FIG. 6 is a diagram showing a timing chart of a line buffering processing circuit that performs 1-line delay processing.

FIG. 7 is a diagram showing a first example of a conventional line buffering processing circuit having n pixels less than one line.

FIG. 8 is a diagram showing a timing chart of a first line buffering processing circuit in which n pixels are smaller than the conventional one line by n pixels.

FIG. 9 is a diagram showing a second example of a conventional line buffering processing circuit having n pixels less than one line.

FIG. 10 is a diagram showing a timing chart of a second line buffering processing circuit in which n pixels are smaller than the conventional one line by n pixels.
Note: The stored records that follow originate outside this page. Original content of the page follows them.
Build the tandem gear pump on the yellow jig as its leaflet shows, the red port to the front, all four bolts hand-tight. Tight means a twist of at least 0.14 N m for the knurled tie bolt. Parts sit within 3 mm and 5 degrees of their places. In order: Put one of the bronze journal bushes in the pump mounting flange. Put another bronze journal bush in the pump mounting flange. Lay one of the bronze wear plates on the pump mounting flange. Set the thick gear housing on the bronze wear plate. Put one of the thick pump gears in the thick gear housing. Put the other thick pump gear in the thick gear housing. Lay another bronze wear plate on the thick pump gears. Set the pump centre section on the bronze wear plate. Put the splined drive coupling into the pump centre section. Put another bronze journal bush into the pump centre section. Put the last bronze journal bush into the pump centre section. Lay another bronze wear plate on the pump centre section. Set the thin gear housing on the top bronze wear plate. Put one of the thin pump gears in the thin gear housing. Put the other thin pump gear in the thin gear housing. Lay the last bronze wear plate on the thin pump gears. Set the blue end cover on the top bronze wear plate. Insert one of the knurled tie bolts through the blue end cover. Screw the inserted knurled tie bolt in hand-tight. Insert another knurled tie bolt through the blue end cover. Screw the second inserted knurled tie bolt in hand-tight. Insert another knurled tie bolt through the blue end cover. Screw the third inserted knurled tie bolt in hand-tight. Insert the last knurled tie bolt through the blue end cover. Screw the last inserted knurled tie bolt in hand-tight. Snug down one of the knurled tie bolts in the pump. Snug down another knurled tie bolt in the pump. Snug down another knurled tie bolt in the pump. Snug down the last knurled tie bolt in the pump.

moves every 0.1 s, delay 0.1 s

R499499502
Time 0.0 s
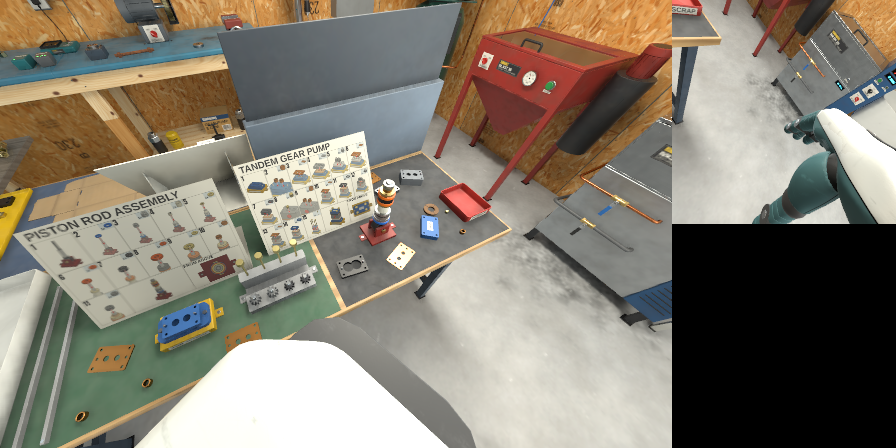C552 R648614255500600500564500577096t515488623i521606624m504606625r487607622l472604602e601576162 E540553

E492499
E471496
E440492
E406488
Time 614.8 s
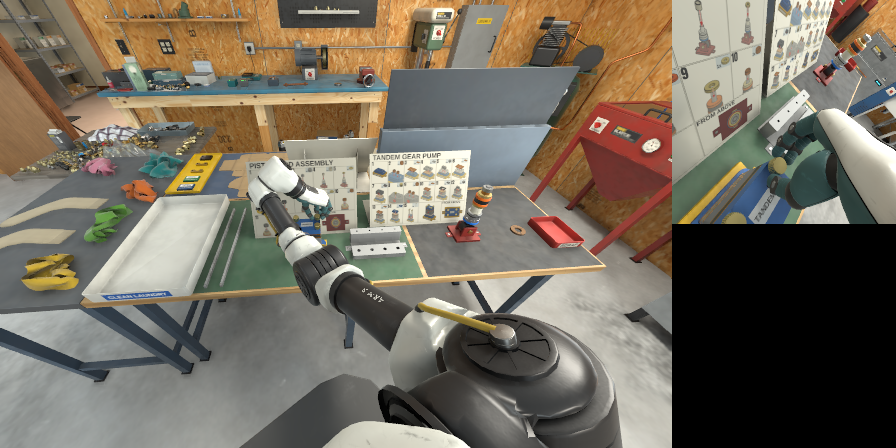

FIG. 11 is a diagram showing a timing chart of the first line buffering processing circuit in which n pixels are smaller than one line by n pixels according to the present embodiment.

FIG. 12 is a diagram showing a second embodiment of a line buffering processing circuit in which n pixels are smaller than one line by n pixels according to the present embodiment.

FIG. 13 is a diagram showing a timing chart of a second line buffering processing circuit in which n pixels are smaller than one line by n pixels according to the present embodiment.

FIG. 14 is a diagram showing a configuration example of a binarization processing circuit by an error diffusion method that requires a delay process in which n pixels are smaller than one line.

FIG. 15 is a diagram showing an example of a diffusion matrix of the error diffusion method.

[Explanation of symbols]

 11 adder 12 flip-flop 13 counter 14 memory 15 three-state buffer 16 flip-flop

Claims (2)

[Claims] 1. A line buffering processing circuit for delaying a raster-scanned serial image data sequence by n pixels less than one line, wherein a three-state buffer for controlling input image data and an initial value setting for outputting an address signal. A possible counter, an adder that adds the value n to the counter output, a register that strobes the addition result with a line synchronization signal, a RAM (random access memory) that uses the counter output as an address, and output data of the RAM A line buffering processing circuit having a register for strobe. 2. The line buffering processing circuit according to claim 1, wherein the strobeed register value of the counter is set as a counter initial value for each line synchronization signal.